Slashdot Mirror


What's Wrong With the FOSS Community?

An anonymous reader writes "Patrick McFarland, one of the major Free Software Magazine authors, has completed his second article on whats wrong with the Free/Open Source Software (FOSS) community, and what we face in this world. He touches on ESR's Cathedral and the Bazaar essay briefly, and warns against cherry-picking style software development."

3 of 348 comments (clear)

  1. I read the article by matt+me · · Score: 5, Interesting

    I read the article, and I still couldn't tell you what it says. It talks about bazaar, and Gnome and development, but it has no content! I don't think it said *anything*. From the book: Harmless.

    I challenge thee to summariser it.

    This is what (/usr/bin/ots) a text summariser said (interesting to note it tents to focus on cathedral-style, bazaar-style, and gnome bashing)

    A few years back, Eric S. Entitled The Cathedral and the Bazaar, he wrote about how the Free/Open Source Software (FOSS) community does what it wants when it wants to. In Cathedral-style projects, your not-so-friendly neighborhood PHB (fueled by the lies from various ugly hunch-backed minions), although wrong 120% of the time, says what goes in a project. Backed by the Free Software Foundation and the FOSS community as a whole, the GNOME project for many years just added lots and lots of feature creep and otherwise unnamed bloat.

    The GNOME project lacked true vision for those years, and feature creep and other long term development problems rushed in to fill that hole. Problem is, many projects are just like GNOME. Incidentally, few Cathedral-style projects suffer from lack of vision: those that do simply die off and are never heard from again. Bazaar-style development allows projects to be in a zombie state for long periods of time, where it is vastly expensive for a Cathedral-style project to do the same. someone with vision (corrupt or not) would control a project, driving development behind it, and have the project reach goals in specific time frames.

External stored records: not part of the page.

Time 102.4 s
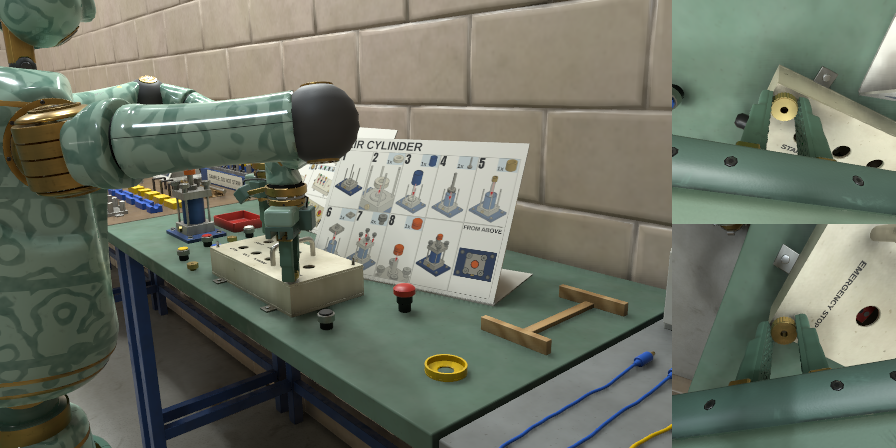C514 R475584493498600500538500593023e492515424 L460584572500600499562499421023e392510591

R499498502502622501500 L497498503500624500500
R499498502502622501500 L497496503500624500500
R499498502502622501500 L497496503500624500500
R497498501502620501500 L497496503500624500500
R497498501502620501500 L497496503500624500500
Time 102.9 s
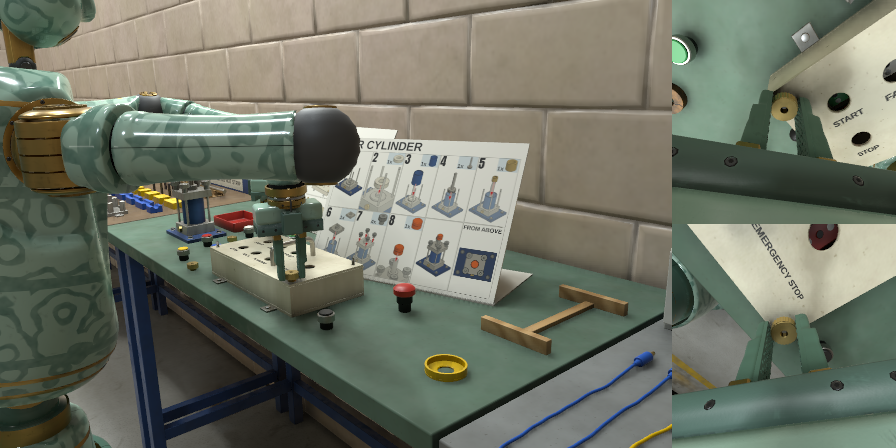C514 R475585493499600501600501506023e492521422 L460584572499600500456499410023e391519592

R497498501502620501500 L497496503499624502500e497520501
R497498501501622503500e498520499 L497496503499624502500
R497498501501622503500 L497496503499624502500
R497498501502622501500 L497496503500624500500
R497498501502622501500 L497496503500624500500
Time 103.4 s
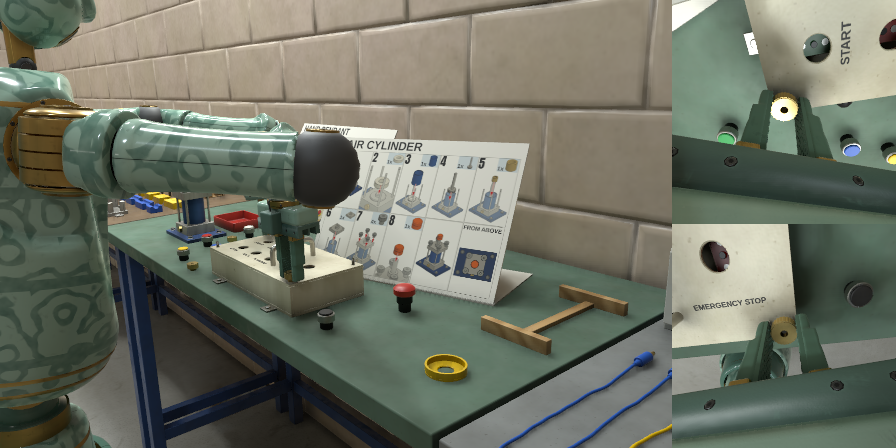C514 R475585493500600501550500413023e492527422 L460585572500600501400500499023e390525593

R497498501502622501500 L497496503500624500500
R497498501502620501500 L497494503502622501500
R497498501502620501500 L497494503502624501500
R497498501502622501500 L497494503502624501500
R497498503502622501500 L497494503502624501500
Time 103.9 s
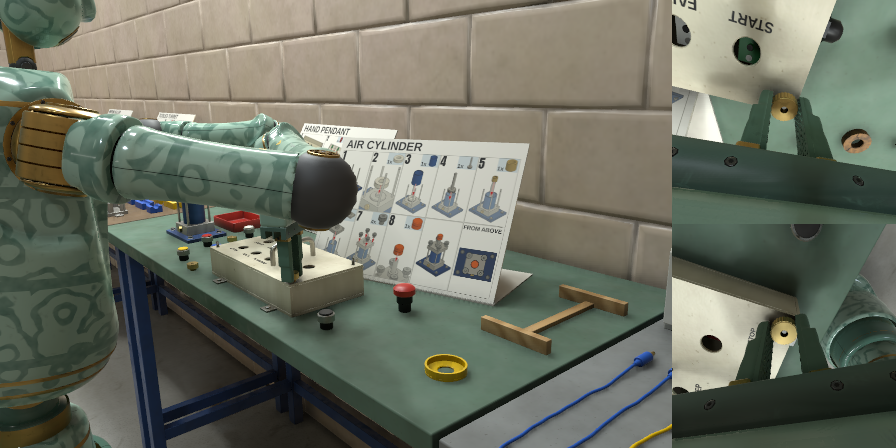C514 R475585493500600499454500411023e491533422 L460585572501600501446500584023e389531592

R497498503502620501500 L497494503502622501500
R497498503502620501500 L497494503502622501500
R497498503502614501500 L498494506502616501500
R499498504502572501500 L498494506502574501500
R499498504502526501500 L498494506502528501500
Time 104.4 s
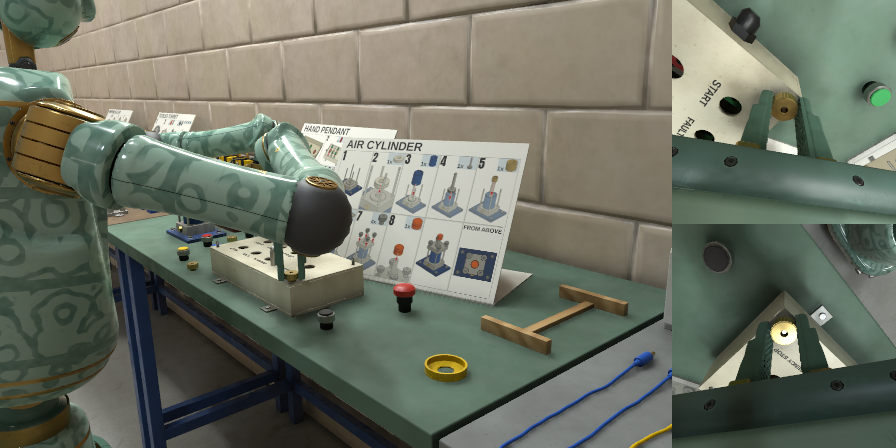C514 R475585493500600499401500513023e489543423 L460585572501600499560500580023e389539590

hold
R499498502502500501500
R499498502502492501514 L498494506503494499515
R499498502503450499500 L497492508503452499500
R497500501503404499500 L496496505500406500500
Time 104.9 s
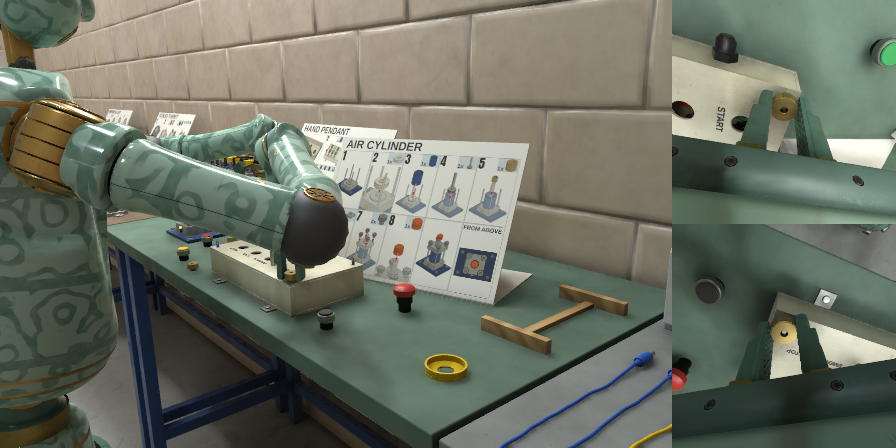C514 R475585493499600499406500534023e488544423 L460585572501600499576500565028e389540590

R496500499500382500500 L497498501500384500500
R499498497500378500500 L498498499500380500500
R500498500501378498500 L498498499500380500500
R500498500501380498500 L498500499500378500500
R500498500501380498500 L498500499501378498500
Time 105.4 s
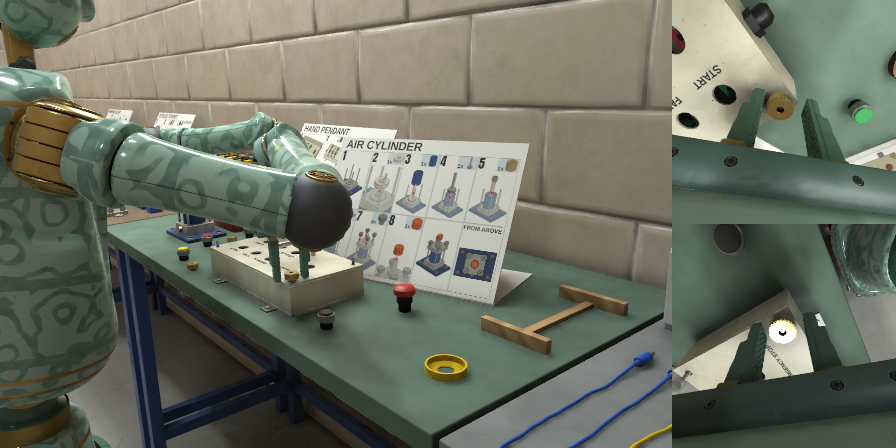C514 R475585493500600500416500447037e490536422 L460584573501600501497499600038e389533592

  2. Re:Common sense says by miu · · Score: 4, Interesting

    The piece seems to be claiming that good > mediocre > no > bad leader.

    That's somewhat true, certain kinds of software and features just won't get done without a leader. That nifty little project doesn't need a leader, it'll get done because personal motivation is enough to get it done and it's small enough that a single person can handle the entire workload. Boring stuff won't get done no matter how grand the end result unless there is a leader to make sure it gets done, no one digs ditches for fun - even if the end result will be the panama canal.

    --

    [Set Cain on fire and steal his lute.]
  3. I can pay the coder to do it. by khasim · · Score: 4, Interesting

    Yep, the boring stuff doesn't get done unless there's incentive to do.

    A leader without the ability to fire someone or give them a pay raise isn't going to be able to provide much incentive.

    But with FOSS, I (the end user) can email the coder and offer to pay him/her to finish a feature I'd like or do some other boring job. And that is one of the great things about FOSS. Once I pay for it, everyone benefits from it (including me).

    Try doing that with closed source products. You can't even find out the names of the coders working on it, much less contract them directly.